Yes, it’s going over the token / character limit for prompts. If you only need select pages for your workflow, I added a new version 1.8 that allows you to customize which page numbers go to the prompt.

@tylerkolota 11 ай бұрын

@@brentallard2087 A Microsoft Staff member just confirmed that the Create text with GPT action has been updated to use a 16k token model. So this template should now be able to work on 4x as many pages at once!

@brentallard2087 11 ай бұрын

How cool is that! Thanks for the update.

@Life_latelyyy 10 ай бұрын

Hi, Is this able to extract QR code information from any document (pdf or something)?

@tylerkolota 10 ай бұрын

This only pulls text data. It doesn’t copy QR codes.

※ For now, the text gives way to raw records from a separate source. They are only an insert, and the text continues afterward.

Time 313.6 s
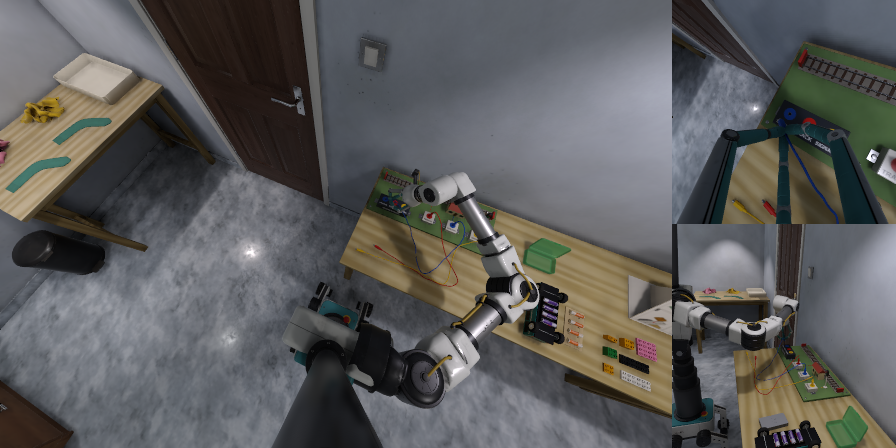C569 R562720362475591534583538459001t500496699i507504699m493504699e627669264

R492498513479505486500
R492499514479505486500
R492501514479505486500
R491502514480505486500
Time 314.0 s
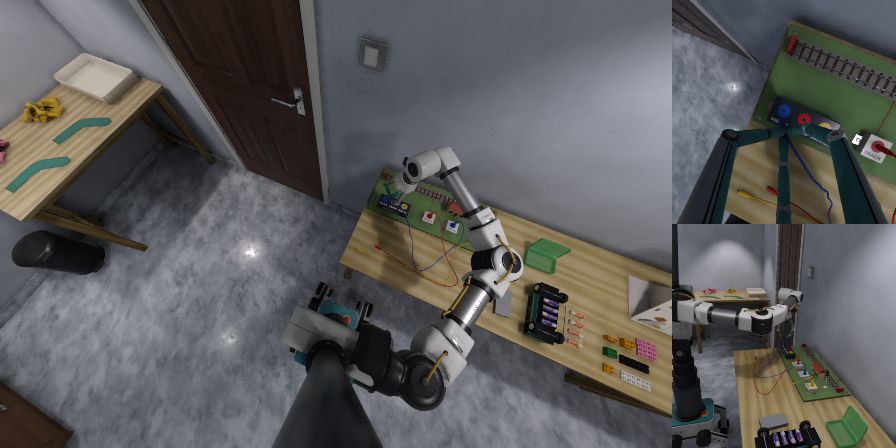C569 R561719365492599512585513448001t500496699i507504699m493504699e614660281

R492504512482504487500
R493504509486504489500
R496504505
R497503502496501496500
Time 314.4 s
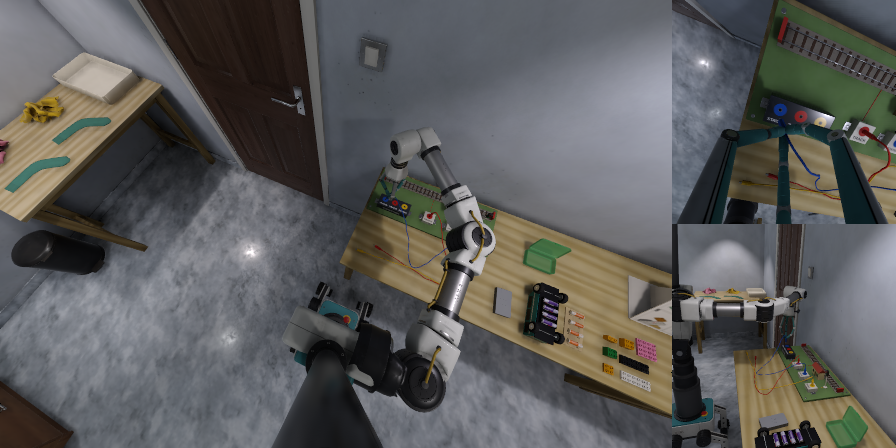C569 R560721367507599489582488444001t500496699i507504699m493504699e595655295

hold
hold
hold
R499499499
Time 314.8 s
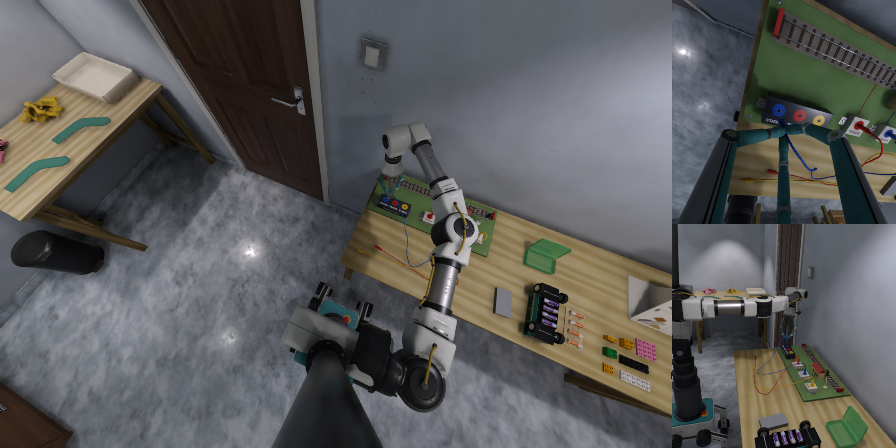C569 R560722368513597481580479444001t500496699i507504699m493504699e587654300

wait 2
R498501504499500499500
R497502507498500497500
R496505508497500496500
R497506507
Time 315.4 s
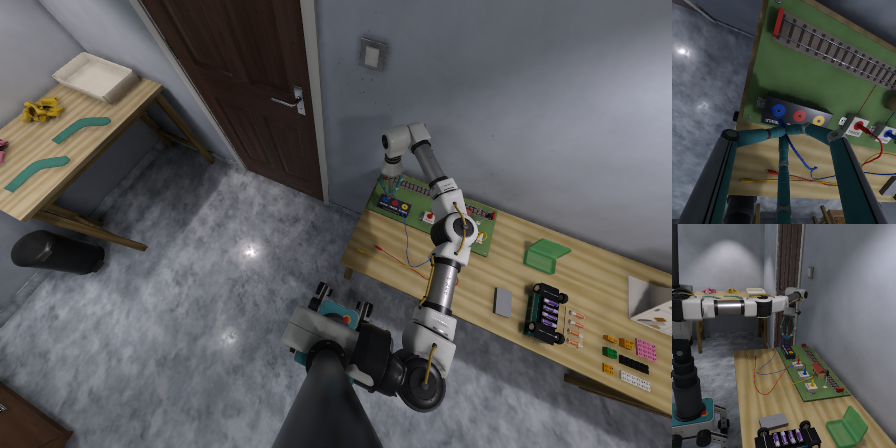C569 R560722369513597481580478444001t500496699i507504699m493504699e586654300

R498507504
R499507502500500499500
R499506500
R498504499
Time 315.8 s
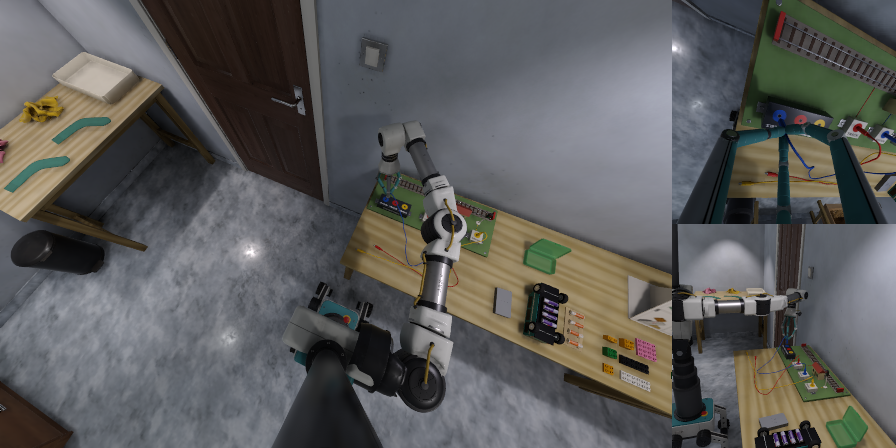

@Life_latelyyy 10 ай бұрын

@@tylerkolota thanks for the quick reply

@saidajimenez2159 9 ай бұрын

Hello, in my country the gpt chat function has not yet been implemented, therefore I have to make an HTTP request to GPT4 chat, I'll tell you. I have to take a CV, send it to GPT chat and have it return me according to a list of jobs so that three jobs are qualified. That person must also return me first name, last name, address, training, experience and languages spoken of the person. It returns a json with all this information within a message, therefore it returns a string array, and I have managed to separate all this message within the array but now I need to get the different values and I don't know how to do it

@tylerkolota 9 ай бұрын

You could manually parse it with expressions or use a Parse JSON action kzfaq.info/get/bejne/m5aUrbCi1LCrpI0.htmlsi=9lONmcJMMdmH41RS

@tylerkolota 5 ай бұрын

Anyone concerned about the amount of pages they can feed the model may want to check a new template using GPT 4 Turbo & Retrieval Augmented Generation (RAG) to expand querying to just about any length document here: powerusers.microsoft.com/t5/Power-Automate-Cookbook/Query-Large-PDFs-With-GPT-RAG/td-p/2650178

@saidajimenez2159 9 ай бұрын

Hola podrias subir como podria ser para un cv?

@suryagvs9296 Жыл бұрын

Hi @tylerkolota9031 I did not find "create text with GPT" in my power automate action list , to get this should i need to activate any feature or prerequests for this. i'm able to see "GPTPromtengineeringmodel" in predict action, in this action i have given some prompt but i'm getting below error, {"operationStatus":"Error","error":{"type":"Error","code":"InvalidPredictionInput","message":"Parameters JSON string could not be properly deserialized","properties":{"BackendErrorCode":"InvalidInferenceInput","DependencyHttpStatusCode":"400"},"innerErrors":[{"scope":"Generic","target":null,"code":"InvalidModelParameters","type":"Error","properties":{"MlIssueCode":"InvalidModelParameters"}}]},"predictionId":null}, please guide me on this.

@tylerkolota Жыл бұрын

Hello, The Create text with GPT action is not yet available in all regions. However if you want to try setting something up before the general availability of the action, and if you are not dealing with sensitive data, then you can try requesting access & setting up an OpenAI API connection so you can send HTTP requests to GPT. kzfaq.info/get/bejne/sMySibGGq966mKs.htmlsi=SfkP2gGts6WaQVIP learn.microsoft.com/en-us/azure/ai-services/openai/chatgpt-quickstart techcommunity.microsoft.com/t5/azure-ai-services-blog/working-with-gpt-4-and-chatgpt-models-on-azure-preview/ba-p/3773595 platform.openai.com/docs/guides/gpt

@suryagvs9296 Жыл бұрын

Thanks for quick reply

@rameshn1195 Жыл бұрын

@tylerkolota9031 I am facing error like this in AI biluder Predict action "{"operationStatus":"Error","error":{"type":"Error","code":"InvalidPredictionInput","message":"Parameters JSON string could not be properly deserialized","properties":{"BackendErrorCode":"InvalidInferenceInput","DependencyHttpStatusCode":"400"},"innerErrors":[{"scope":"Generic","target":null,"code":"InvalidModelParameters","type":"Error","properties":{"MlIssueCode":"InvalidModelParameters"}}]},"predictionId":null}" Could you please assist?